In each of our Montessori practical life lessons, we try to point out a little bit about the technique and theory behind the Montessori practical life lessons. For me, the excitement in the Montessori method is not just that the child learns how to do things for herself or learns new facts and figures. It’s how the Montessori method contributes to many facets of the child’s development.

Montessori (2)

We can look at the surface of a lesson like the snap frame, and we can look a little deeper. On the surface, the child is learning to manipulate snaps so that she can dress herself. Fun and practical! A little deeper, we see that she’s developing neural motor connections, following logical steps, exercising decision–making when she chooses to do the activity, problem–solving when she sees her own mistake,  and so much more.

On the last note: seeing her own mistake. In Montessori teacher training, it’s emphasized that the teacher try to interfere as little as possible, once the child has been shown the lesson and tries to do it.

During the child’s activity, the teacher does not correct or compliment. The child is given the chance to see her own mistake and figure out how to solve it. Also, the young child’s interest and concentration is tenuous, and any interruption–negative or positive–may “break the spell.”

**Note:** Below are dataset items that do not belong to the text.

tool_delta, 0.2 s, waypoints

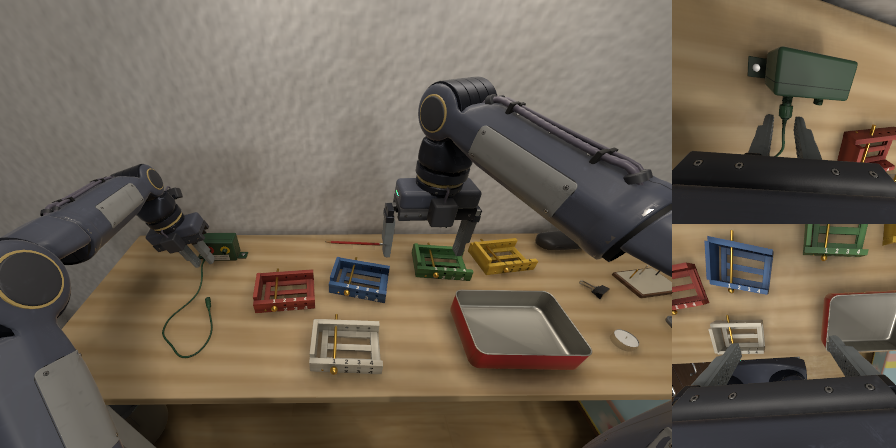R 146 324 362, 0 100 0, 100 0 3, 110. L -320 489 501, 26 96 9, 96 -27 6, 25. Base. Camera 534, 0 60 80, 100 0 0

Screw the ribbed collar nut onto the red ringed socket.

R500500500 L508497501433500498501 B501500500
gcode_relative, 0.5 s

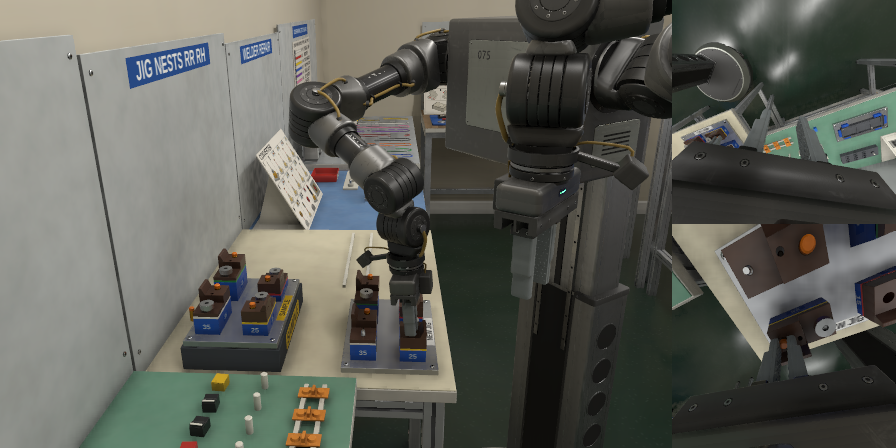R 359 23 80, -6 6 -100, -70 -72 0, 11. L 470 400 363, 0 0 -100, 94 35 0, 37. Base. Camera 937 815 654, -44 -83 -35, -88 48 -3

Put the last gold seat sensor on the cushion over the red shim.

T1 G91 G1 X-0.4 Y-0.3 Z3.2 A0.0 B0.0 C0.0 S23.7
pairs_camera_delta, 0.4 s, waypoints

So, let’s look at the snap dressing frame, so you can add it to your child’s choices!

How to Present the Montessori Snap Frame


  • Direct: to develop the finger control and dexterity to manipulate snaps.
  • Indirect: independence and concentration.

Material: a Montessori snap frame (or you can make your own frames)

Age: 2 1/2 – 4


1. Show the child how to properly carry the frame to the table, grasping each side. Place the frame on the table and sit down.

2. Beginning at the top, hold the left flap down using your left hand.

3. Near the top snap, grasp the top (right) flap between your thumb and forefinger of right hand.

4. Pull right and listen for the snap.

5. Proceed downward with all snaps.

6. Open the fabric to show that it is fully disengaged. Close the fabric.

7. Steady the fabric as before with left hand. With right pincer grasp, grasp the right flap near the top snap. Fold a little back to reveal the snap.

8. Center the hole of the snap over the stem, then use your forefinger to push down on the snap. Listen for the snap.

9. Continue down the frame.

10. Invite the child to try.

Points of Interests:

  • Does the child listen for the snap?
  • Does she line up the snaps and stems one-to-one properly?

Note: You may wish to highlight by a comment that the hole of the snap lines up directly over the stem.